And what is this magical "ion exchange resin"? The resin is comprised of little polymer beads, which are charged particles having an affinity for uranium anions. "There are literally millions of these small resin beads in a vessel, which can adsorb low concentration of uranium in solution," said Anthony. Adsorption is when something is attracted to something else or clings to it, like static electricity.

Why do you have to process uranium like this? "In essence, the ion exchange process is a beneficiation (reduction) process that concentrates large volumes of low concentrate uranium solution into a much smaller volume containing a much higher concentration of uranium," said Anthony. In other words, the beneficiation is just concentrating the uranium from the large volume of water in which it is mined into a more compact form. The preferred means is through an ion exchange.
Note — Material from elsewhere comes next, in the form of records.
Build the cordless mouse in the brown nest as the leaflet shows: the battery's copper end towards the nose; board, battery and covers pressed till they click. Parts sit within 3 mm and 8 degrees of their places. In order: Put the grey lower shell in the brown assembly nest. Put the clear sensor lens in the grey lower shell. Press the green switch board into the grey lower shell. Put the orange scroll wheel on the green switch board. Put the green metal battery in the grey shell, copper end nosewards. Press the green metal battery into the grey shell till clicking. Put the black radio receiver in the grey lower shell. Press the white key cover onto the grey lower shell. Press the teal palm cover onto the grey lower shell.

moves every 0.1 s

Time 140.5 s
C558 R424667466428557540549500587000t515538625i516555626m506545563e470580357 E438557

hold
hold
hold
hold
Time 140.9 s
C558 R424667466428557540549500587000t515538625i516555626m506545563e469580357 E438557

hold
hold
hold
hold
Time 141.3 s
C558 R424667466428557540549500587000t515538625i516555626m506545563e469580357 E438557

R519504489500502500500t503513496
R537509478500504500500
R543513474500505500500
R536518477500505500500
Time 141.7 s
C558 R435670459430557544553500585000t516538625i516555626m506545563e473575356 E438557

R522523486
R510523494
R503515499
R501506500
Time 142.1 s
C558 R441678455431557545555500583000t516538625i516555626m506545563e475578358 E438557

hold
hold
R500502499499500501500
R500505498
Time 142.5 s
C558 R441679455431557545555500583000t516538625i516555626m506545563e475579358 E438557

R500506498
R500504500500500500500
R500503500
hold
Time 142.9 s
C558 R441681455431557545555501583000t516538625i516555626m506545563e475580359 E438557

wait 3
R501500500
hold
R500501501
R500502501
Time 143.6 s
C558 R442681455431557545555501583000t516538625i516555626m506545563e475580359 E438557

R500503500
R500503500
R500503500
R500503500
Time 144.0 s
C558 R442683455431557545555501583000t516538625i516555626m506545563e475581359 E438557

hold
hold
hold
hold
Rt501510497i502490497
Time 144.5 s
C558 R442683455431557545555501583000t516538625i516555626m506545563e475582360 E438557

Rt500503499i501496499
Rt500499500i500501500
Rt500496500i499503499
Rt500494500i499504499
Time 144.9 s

Anthony gave a real-life example of the beneficiation process, "Three million gallons of wellfield solution containing dilute concentrations of uranium, of 100 parts per million minus 0.10 grams/liter, is passed through a bed of ion exchange resin. This might take 24 hours to achieve if the solution is flowing at 2,500 gallons per minute. After this length of time, the resin becomes loaded with approximately 2,500 pounds of uranium."

STRIPPING THE URANIUM

Stripping the uranium is called the elution process. This is done through a chemical exchange of positively and negatively charged ions. Resins are classified by the charge on the active sites. "The active sites on the resin are positively charged for anion resins and negatively charged for cation resins," Norris enlightened us. "The resin's ability to extract chemical ions from a solution is derived from what's called an active site," he continued. "In our case, chloride ions obtained from ordinary tale salt are used to stabilize or temporarily neutralize this positively charged active site." The negatively charged chloride ion sticks to the positively charged site, held in place by what Norris called "electrostatic forces." When the negatively charged ions, such as uranyl dicarbonate, are placed in contact with the solution, it will kick off the chloride and replace that with the uranyl dicarbonate.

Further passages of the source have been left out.